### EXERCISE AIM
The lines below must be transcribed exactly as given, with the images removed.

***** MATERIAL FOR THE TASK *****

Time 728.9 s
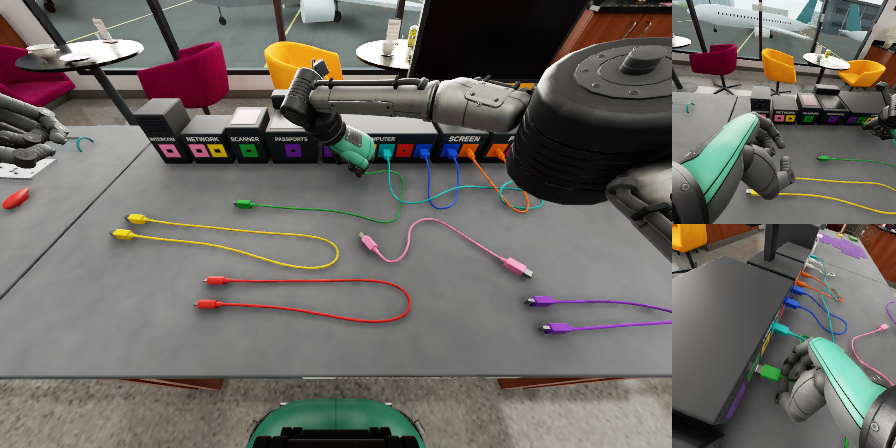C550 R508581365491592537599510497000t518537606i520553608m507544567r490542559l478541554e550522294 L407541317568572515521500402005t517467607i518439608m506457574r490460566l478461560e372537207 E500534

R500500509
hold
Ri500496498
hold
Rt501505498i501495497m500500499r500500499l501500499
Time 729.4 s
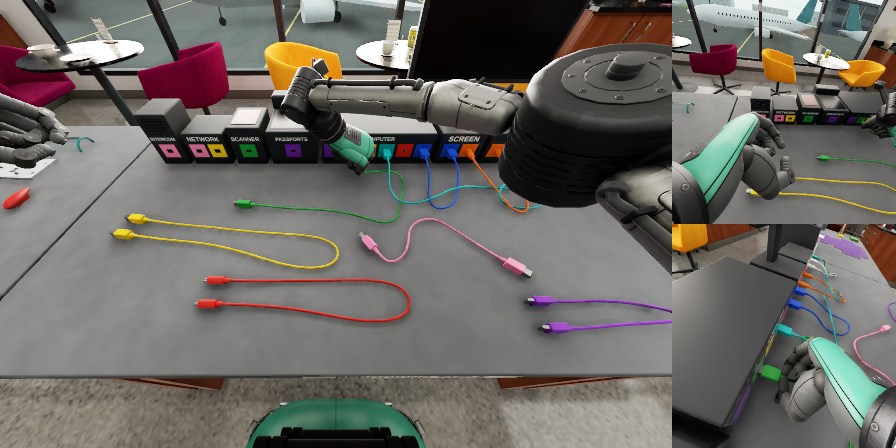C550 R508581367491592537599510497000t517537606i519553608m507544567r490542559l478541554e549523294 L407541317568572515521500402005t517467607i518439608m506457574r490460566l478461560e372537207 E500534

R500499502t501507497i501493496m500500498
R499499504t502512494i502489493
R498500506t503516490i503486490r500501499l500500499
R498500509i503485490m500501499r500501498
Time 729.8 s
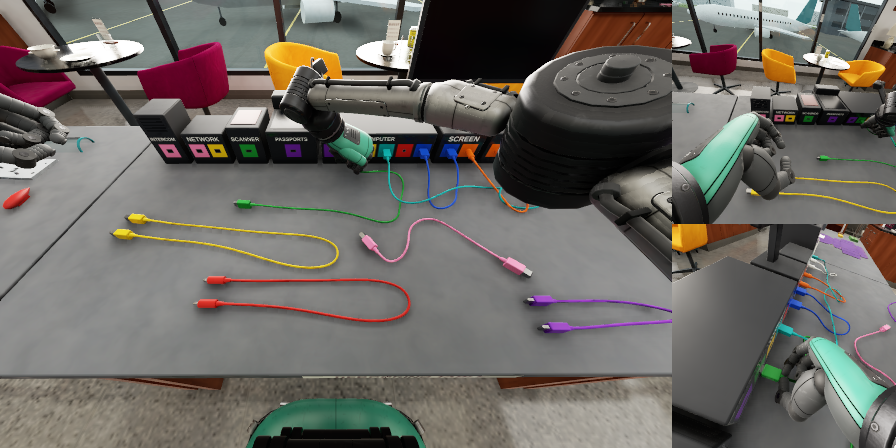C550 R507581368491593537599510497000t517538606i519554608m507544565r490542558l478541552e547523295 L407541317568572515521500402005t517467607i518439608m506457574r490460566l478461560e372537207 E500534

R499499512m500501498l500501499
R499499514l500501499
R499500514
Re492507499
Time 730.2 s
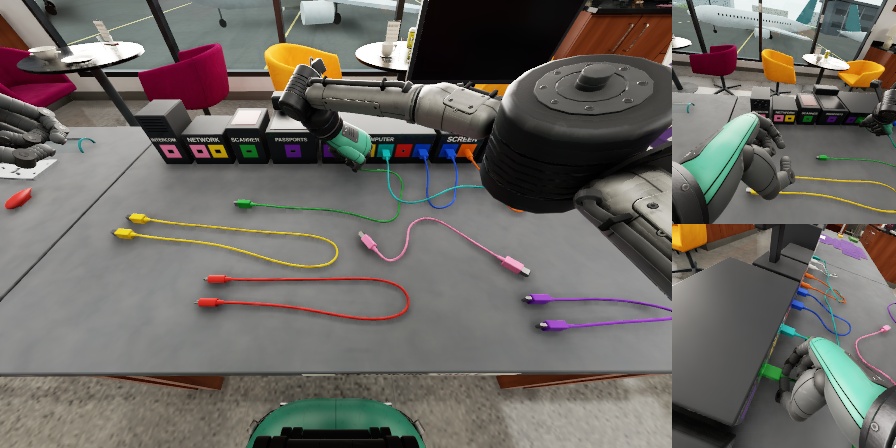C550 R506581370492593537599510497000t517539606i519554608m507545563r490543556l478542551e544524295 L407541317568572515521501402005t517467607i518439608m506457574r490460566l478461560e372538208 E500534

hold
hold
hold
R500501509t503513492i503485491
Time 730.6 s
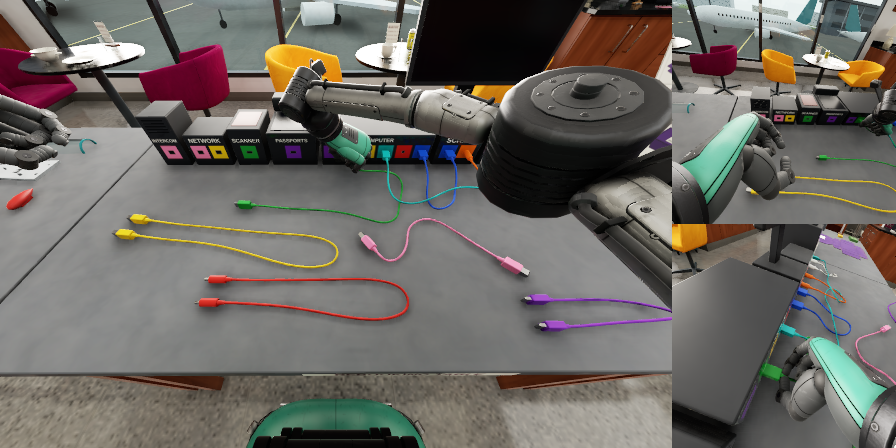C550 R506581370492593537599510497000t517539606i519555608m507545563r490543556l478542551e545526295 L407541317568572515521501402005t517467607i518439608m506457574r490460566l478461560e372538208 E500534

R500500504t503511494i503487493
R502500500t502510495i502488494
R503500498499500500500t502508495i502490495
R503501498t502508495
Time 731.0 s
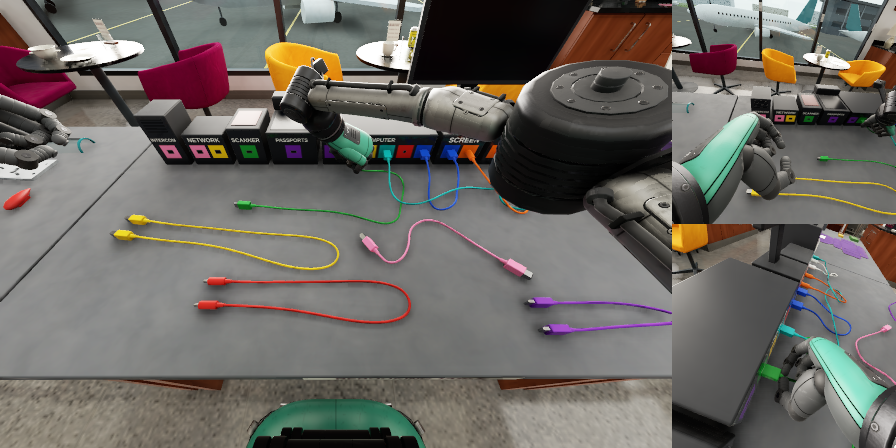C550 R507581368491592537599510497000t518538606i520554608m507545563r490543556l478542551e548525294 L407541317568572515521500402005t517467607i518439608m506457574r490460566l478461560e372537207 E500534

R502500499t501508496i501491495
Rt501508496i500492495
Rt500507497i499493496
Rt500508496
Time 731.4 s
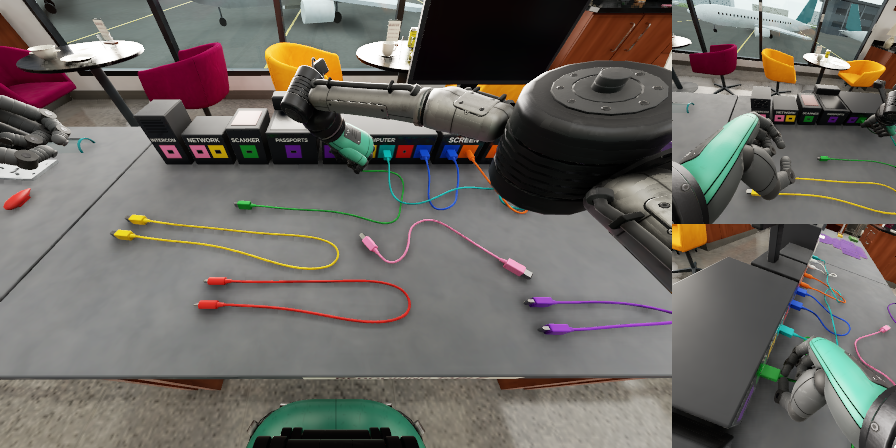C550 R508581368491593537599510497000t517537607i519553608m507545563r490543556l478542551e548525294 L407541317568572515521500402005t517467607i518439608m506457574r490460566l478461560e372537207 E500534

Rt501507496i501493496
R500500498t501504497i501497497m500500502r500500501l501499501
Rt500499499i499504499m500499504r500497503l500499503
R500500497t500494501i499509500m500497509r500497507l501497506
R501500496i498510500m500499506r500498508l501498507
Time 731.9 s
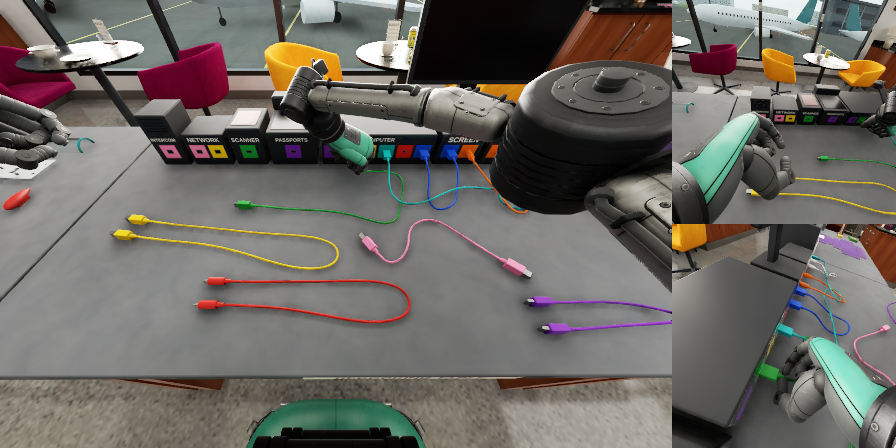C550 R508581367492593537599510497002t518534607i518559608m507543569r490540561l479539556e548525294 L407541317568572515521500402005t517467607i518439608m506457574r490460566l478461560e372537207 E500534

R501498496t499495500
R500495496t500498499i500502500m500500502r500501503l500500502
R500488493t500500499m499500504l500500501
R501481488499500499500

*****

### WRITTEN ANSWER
Time 728.9 s
C550 R508581365491592537599510497000t518537606i520553608m507544567r490542559l478541554e550522294 L407541317568572515521500402005t517467607i518439608m506457574r490460566l478461560e372537207 E500534

R500500509
hold
Ri500496498
hold
Rt501505498i501495497m500500499r500500499l501500499
Time 729.4 s
C550 R508581367491592537599510497000t517537606i519553608m507544567r490542559l478541554e549523294 L407541317568572515521500402005t517467607i518439608m506457574r490460566l478461560e372537207 E500534

R500499502t501507497i501493496m500500498
R499499504t502512494i502489493
R498500506t503516490i503486490r500501499l500500499
R498500509i503485490m500501499r500501498
Time 729.8 s
C550 R507581368491593537599510497000t517538606i519554608m507544565r490542558l478541552e547523295 L407541317568572515521500402005t517467607i518439608m506457574r490460566l478461560e372537207 E500534

R499499512m500501498l500501499
R499499514l500501499
R499500514
Re492507499
Time 730.2 s
C550 R506581370492593537599510497000t517539606i519554608m507545563r490543556l478542551e544524295 L407541317568572515521501402005t517467607i518439608m506457574r490460566l478461560e372538208 E500534

hold
hold
hold
R500501509t503513492i503485491
Time 730.6 s
C550 R506581370492593537599510497000t517539606i519555608m507545563r490543556l478542551e545526295 L407541317568572515521501402005t517467607i518439608m506457574r490460566l478461560e372538208 E500534

R500500504t503511494i503487493
R502500500t502510495i502488494
R503500498499500500500t502508495i502490495
R503501498t502508495
Time 731.0 s
C550 R507581368491592537599510497000t518538606i520554608m507545563r490543556l478542551e548525294 L407541317568572515521500402005t517467607i518439608m506457574r490460566l478461560e372537207 E500534

R502500499t501508496i501491495
Rt501508496i500492495
Rt500507497i499493496
Rt500508496
Time 731.4 s
C550 R508581368491593537599510497000t517537607i519553608m507545563r490543556l478542551e548525294 L407541317568572515521500402005t517467607i518439608m506457574r490460566l478461560e372537207 E500534

Rt501507496i501493496
R500500498t501504497i501497497m500500502r500500501l501499501
Rt500499499i499504499m500499504r500497503l500499503
R500500497t500494501i499509500m500497509r500497507l501497506
R501500496i498510500m500499506r500498508l501498507
Time 731.9 s
C550 R508581367492593537599510497002t518534607i518559608m507543569r490540561l479539556e548525294 L407541317568572515521500402005t517467607i518439608m506457574r490460566l478461560e372537207 E500534

R501498496t499495500
R500495496t500498499i500502500m500500502r500501503l500500502
R500488493t500500499m499500504l500500501
R501481488499500499500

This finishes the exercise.